Setting Up an Application Directory Structure
In setting up Proficio’s directory structure, it is important to keep in mind that Maven emphasizes the practice of standardized and modular builds. The natural outcome of this practice is the generation of discrete and coherent components, which enable code reusability, a key goal for every software development project. The guiding principle in determining how best to decompose your application is called the Separation of Concerns (SoC).
SoC refers to the ability to identify, encapsulate, and operate on the pieces of software that are relevant to a particular concept, goal, task, or purpose. Concerns are the primary motivation for organizing and decomposing software into smaller, more manageable and comprehensible parts, each of which addresses one or more specific concerns.
As such, you will see that the Proficio sample application is made up of several Maven modules:
- Proficio API: The application programming interface for Proficio, which consists of a set of interfaces. The interfaces for the APIs of major components, like the store, are also kept here.

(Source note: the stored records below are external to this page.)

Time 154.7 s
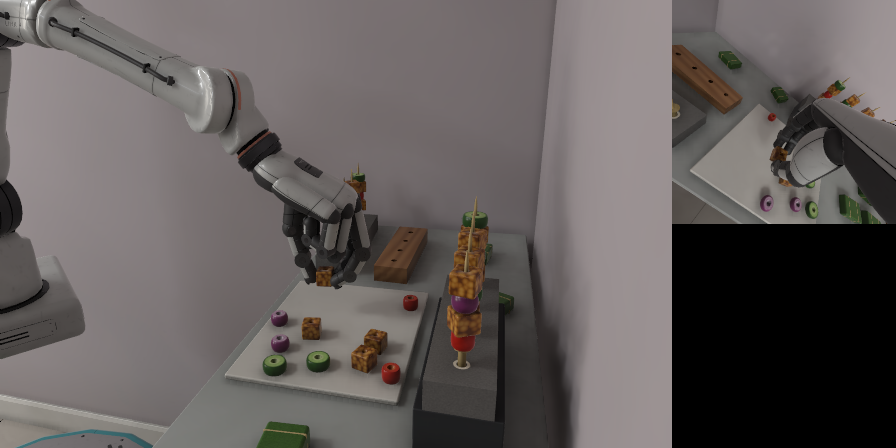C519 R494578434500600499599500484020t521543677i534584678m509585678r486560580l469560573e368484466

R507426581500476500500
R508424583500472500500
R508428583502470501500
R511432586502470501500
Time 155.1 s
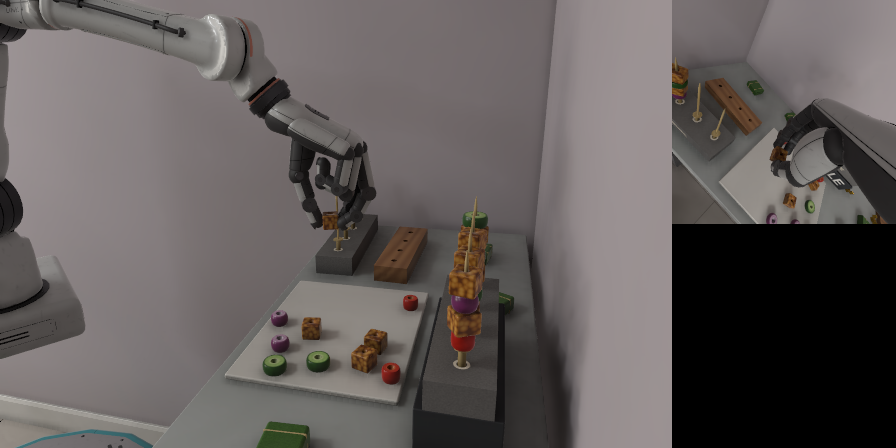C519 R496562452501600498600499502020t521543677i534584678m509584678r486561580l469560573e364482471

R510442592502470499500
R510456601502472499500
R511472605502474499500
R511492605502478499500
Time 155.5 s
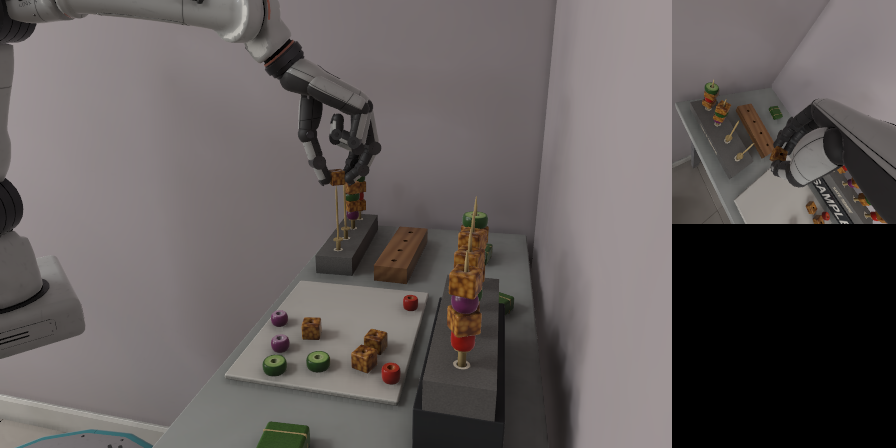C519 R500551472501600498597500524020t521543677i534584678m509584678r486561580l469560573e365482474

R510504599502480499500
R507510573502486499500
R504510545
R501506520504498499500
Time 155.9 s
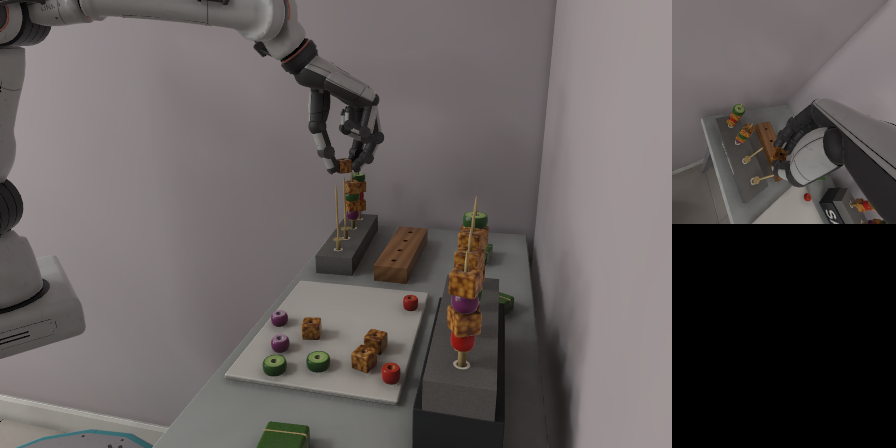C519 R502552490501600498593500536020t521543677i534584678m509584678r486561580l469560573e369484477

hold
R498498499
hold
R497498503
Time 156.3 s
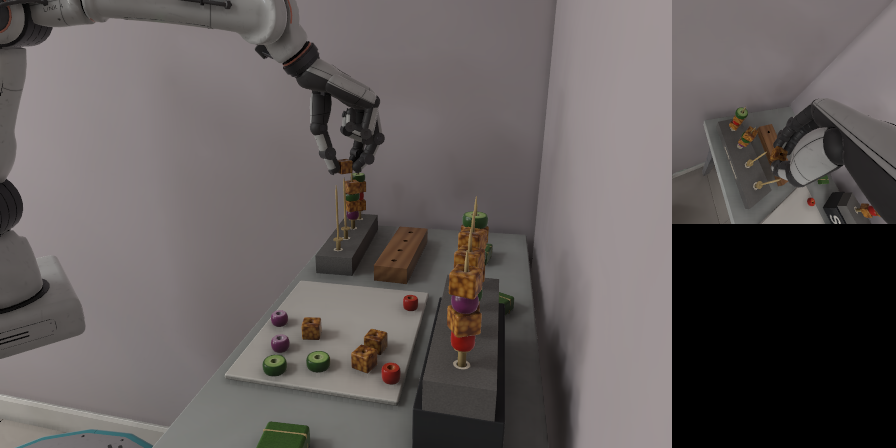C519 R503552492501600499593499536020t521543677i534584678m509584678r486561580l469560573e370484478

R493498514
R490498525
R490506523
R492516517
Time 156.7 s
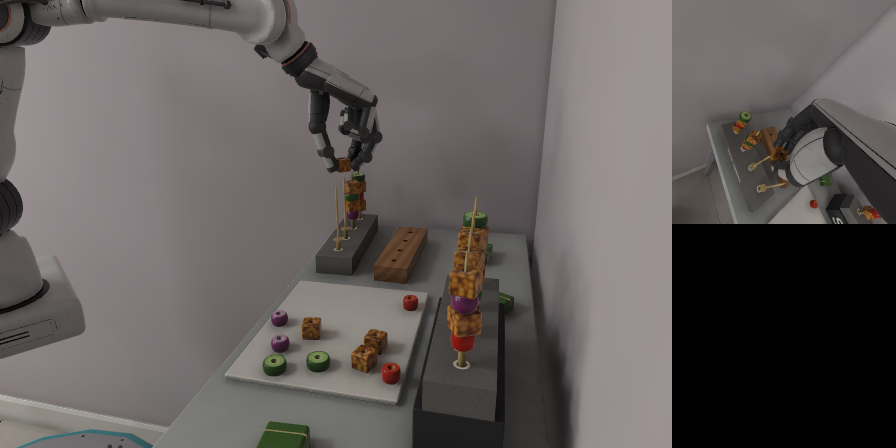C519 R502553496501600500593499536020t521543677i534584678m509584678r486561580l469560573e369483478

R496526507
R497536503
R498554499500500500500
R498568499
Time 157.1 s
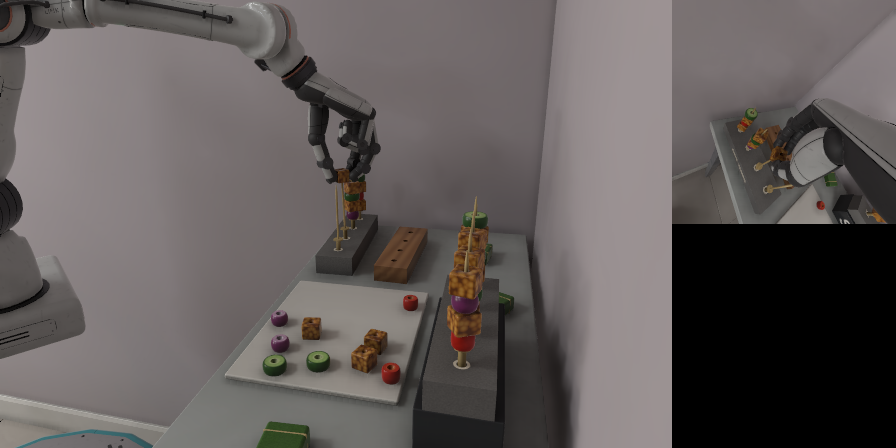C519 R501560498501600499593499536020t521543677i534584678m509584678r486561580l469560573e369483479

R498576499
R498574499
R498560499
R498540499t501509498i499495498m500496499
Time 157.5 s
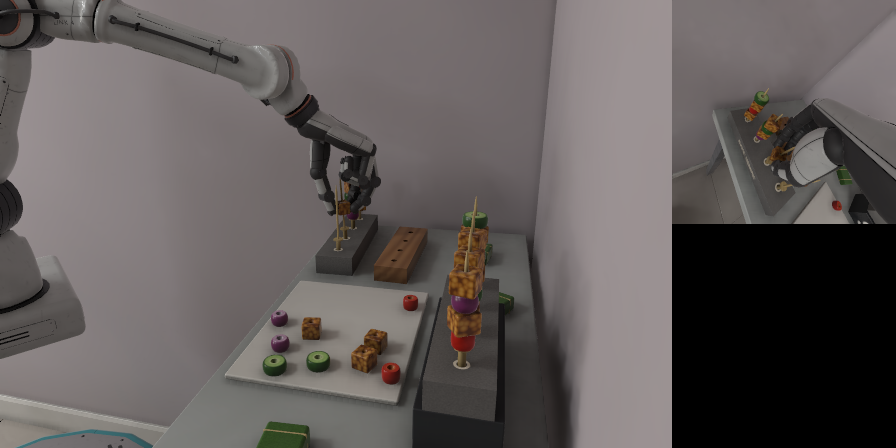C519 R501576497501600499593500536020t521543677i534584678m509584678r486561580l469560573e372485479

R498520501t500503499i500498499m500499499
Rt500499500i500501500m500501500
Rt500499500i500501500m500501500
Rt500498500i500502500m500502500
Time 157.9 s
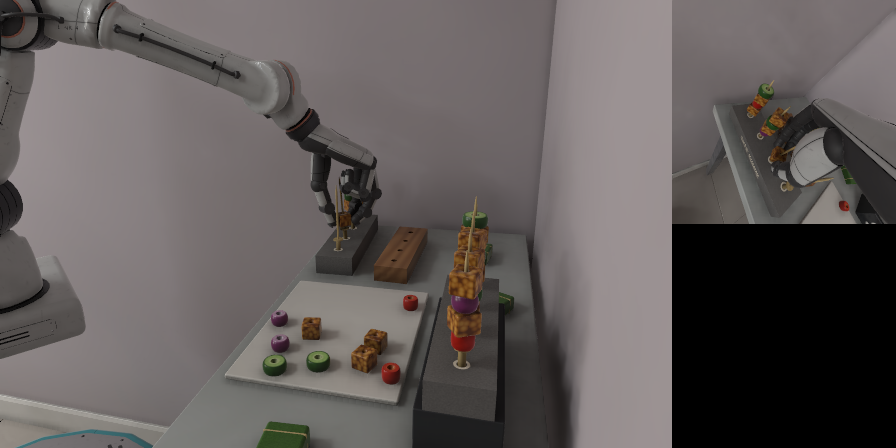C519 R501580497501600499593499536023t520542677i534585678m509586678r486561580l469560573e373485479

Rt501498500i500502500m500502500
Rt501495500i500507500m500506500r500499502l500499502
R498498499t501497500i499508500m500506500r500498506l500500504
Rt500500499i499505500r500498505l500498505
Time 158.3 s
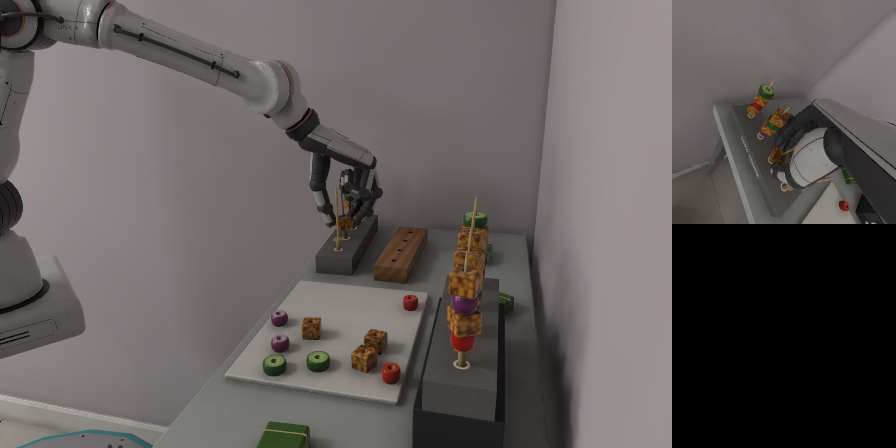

- Proficio CLI: The code which provides a command line interface to Proficio.
- Proficio Core: The implementation of the API.
- Proficio Model: The data model for the Proficio application, which consists of all the classes that will be used by Proficio as a whole.
- Proficio Stores: The module which itself, houses all the store modules. Proficio has a very simple
memory-basedstore and a simple
These are default naming conventions that Maven uses, but you are free to name your modules in any fashion your team decides. The only real criterion to which to adhere is that your team agrees to and uses a single naming convention. Moreover, everyone on the team needs to clearly understand the convention, and be able to easily identify what a particular module does simply by looking at its name.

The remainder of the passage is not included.